School teacher, commissioned extension worker, church leadership trainer and mentor, and de facto pastor, Kathryn M. Turrentine Stanley was a native Alabamian, born and raised in the Congregational Church. She was a fourth generation Congregationalist as the daughter of Rev. William J. Turrentine, who was reared in Mebane, North Carolina, and served as a Congregational pastor in Athens, Alabama. As Congregationalists, Kathryn and her family were educated in schools organized and funded by the American Missionary Association (AMA), a Northern organization established in 1846 for the original purposes of combating slavery, establishing churches, and educating blacks.
After teaching a year at Gloucester Normal School, an AMA school in Capahosic, Virginia, near Yorktown, Stanley emerged as a pioneer in educational ministry. In 1924 Stanley became the first black woman commissioned by the Congregational Sunday School Extension Society to serve as a summer worker and provide religious education to children and youth in churches and community centers. Her duties included developing and implementing religious, social, and recreational programs, and assisting pastors by filling pulpits and providing congregational care as needed. Her geographical assignment was the entire Southeast from Texas to Virginia, the same ministerial jurisdiction later undertaken by her husband J. Taylor Stanley. Kathryn considered the commission to extension work as a much-needed missionary endeavor. Even so, her efforts required a powerful inner strength as she traveled alone in a Model T Ford on unpaved roads in the Jim Crow South.
Stanley served as a commissioned extension worker until 1927, when she married J. Taylor Stanley. Stanley was a Southern woman, a daughter of an African American professional, and a college graduate and a professional. These three features make her atypical during the 1920s. At an age when the average young woman married, the twenty-one-year old Stanly postponed matrimony as she worked out her commission. In her day, and especially so for African American females, women were denied access to ordination and pastoral ministry.
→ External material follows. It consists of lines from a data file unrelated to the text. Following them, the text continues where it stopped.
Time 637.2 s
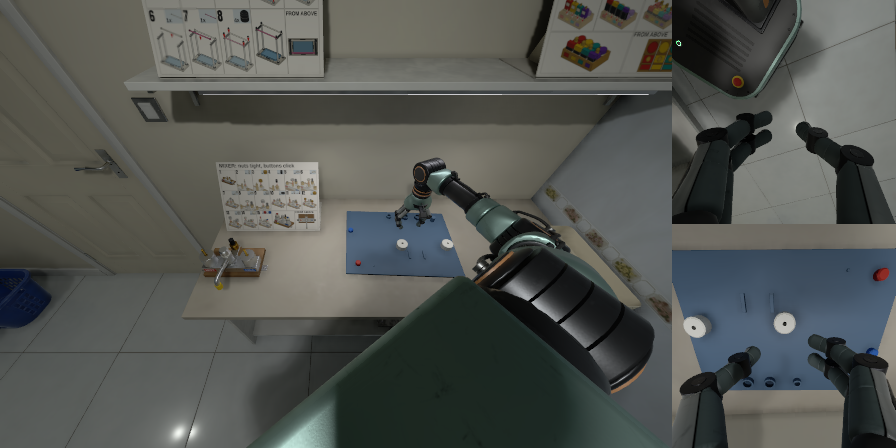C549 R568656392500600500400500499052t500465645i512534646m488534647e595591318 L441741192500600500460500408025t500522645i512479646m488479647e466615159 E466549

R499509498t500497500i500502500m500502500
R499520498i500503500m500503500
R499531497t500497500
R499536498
Kathryn raised her four children and supported her husband in his ministries as a pastor and superintendent.
In 1950 the Convention of the South, composed of all the black Congregational and Christian Churches, was formed, and the Rev. J. Taylor Stanley, Kathryn’s husband, served as superintendent. Washington Terrace Church had been part of the Convention, but in 1954 the church was vacant. When the Congregational Christian Church decided to sell the property, Kathryn Stanley argued that ministry could be refocused and rendered to children and youth at Washington Terrace Church. Thus, from 1954 to 1972 Stanley conducted worship services, confirmation classes, Sunday School, Vacation Bible Schools, and provided seminarians with preaching and practical ministry opportunities. Because she was not ordained, she was not authorized to administer the sacraments of baptism and Holy Communion. Nevertheless, she untiringly rendered effective pastoral ministry to her congregation of children, teens, and young adults. She also supported her congregation’s youth who attended Catholic school by being present at school-related events and functions. She advocated for and mentored youth in their educational and vocational endeavors. In her work, she hoped to instill self-esteem and racial pride by introducing congregants to cultural artifacts from Angola that her missionary colleagues brought back stateside. In short, the church’s “Director of Activities,” Kathryn M. Turrentine Stanley, was in every practical sense the de facto pastor of Washington Terrace Congregational Church.
When neighboring Pilgrim Congregational Church was without a building in 1966, Stanley allowed congregants to use Washington Terrace’s facilities until their new church was built. From 1966 to 1972, the two churches shared a worship space yet maintained separate services and activities. In 1972 Washington Terrace and Pilgrim united to form Congregational United Church of Christ, located at 401 Gordon Street, High Point.
The merger concluded the effective ministry of an African American woman, who despite never having been ordained still contributed significantly to the High Point community and the Congregational Christian Church denomination.